Step 4: Define insert_documents function
Create a function to read data from a file, create embeddings for each conversation transcript, and insert documents (conversation text with embeddings) into the MongoDB collection.
The dataset used for this implementation consists of CSV files, each with two columns – conversation ID and associated transcript. An embedding is generated for each conversation transcript using the create_embeddings function. This embedding along with the associated conversation_id and text transcript, make up a document, which is then inserted into MongoDB. A total of 80 documents are inserted in this implementation, spanning four CSV files, with 20 rows each.
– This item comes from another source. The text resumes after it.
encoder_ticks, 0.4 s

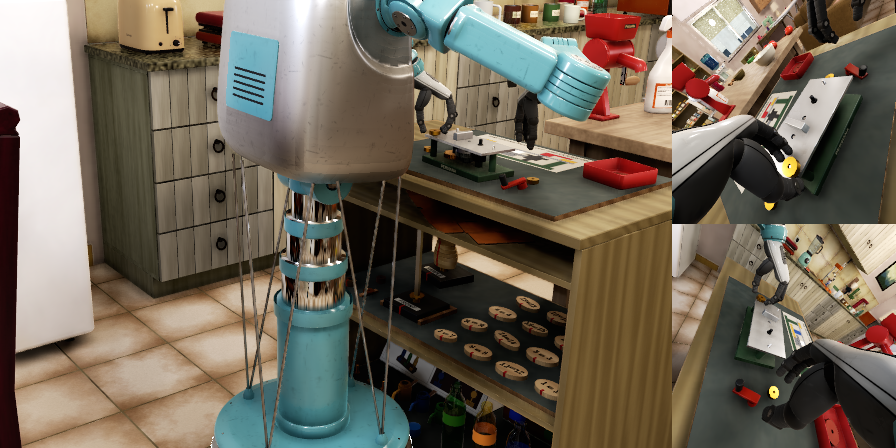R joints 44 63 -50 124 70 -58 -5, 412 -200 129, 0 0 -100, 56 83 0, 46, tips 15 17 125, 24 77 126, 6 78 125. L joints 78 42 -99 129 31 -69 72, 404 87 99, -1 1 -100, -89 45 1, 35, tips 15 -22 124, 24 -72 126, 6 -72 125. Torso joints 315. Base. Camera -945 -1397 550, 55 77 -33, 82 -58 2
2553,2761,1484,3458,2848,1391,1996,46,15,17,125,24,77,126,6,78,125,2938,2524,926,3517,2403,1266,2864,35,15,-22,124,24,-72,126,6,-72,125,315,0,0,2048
Step 5: Create a vector search index
Navigate to the database in your collection on the Atlas page and follow instructions to create an Atlas Vector Search Index. Provide an index name – this implementation uses “vector_index”, and add a JSON configuration.
- numDimensions: length of the vector embeddings
- path: field over which the similarity search is carried out
- similarity: similarity metric used
Step 6: Define vector_index_search function
Create a function to perform a vector index search in MongoDB using the vector search index created in the previous step. This function takes a user prompt as input and returns the retrieved context from the vector database.
MongoDB Atlas Vector Search uses an approximate nearest neighbors algorithm. For this implementation, our dataset includes 80 documents in total (numCandidates). We return the 7 (limit) closest documents to the user prompt as an output of this search.
Step 7: Define chataugmentation function
Create a function to interact with the Nebula Chat model API for chat augmentation based on the additional context and user query.
Step 8: Insert Data into MongoDB
Insert data from the relevant CSV files into the MongoDB collection using the insert_documents function.
Step 9: User Interaction Loop
Finally, create a loop that allows the user to input a question, perform a vector index search, add context to the LLM and print the augmented responses.
Step 10: Running the Script
Execute the script in a Python environment, ensuring that all dependencies are installed. Make sure to have the required CSV files in the same directory.
Sample Output
The script outputs conversation IDs associated with the 7 (set as limit in vector_index_search function) closest embeddings present in the database. The transcript corresponding to these conversations are added as context to Nebula LLM, which then based on the user prompt, generates an augmented response.
Conclusion
This blog demonstrates a step-by-step integration between Symbl.ai’s Nebula Chat LLM and MongoDB Atlas to develop a RAG pipeline, with the objective of drawing insights from conversation data added as context. A few use cases include question-answering, document summarization, and content generation. Low token latencies, for the Nebula Chat and Embedding models, also make this framework suitable for real-time and time-sensitive use cases in generative AI, for instance customer service, technical support and sales assistance. This synergy can further be leveraged to build more advanced and contextually aware conversational agents.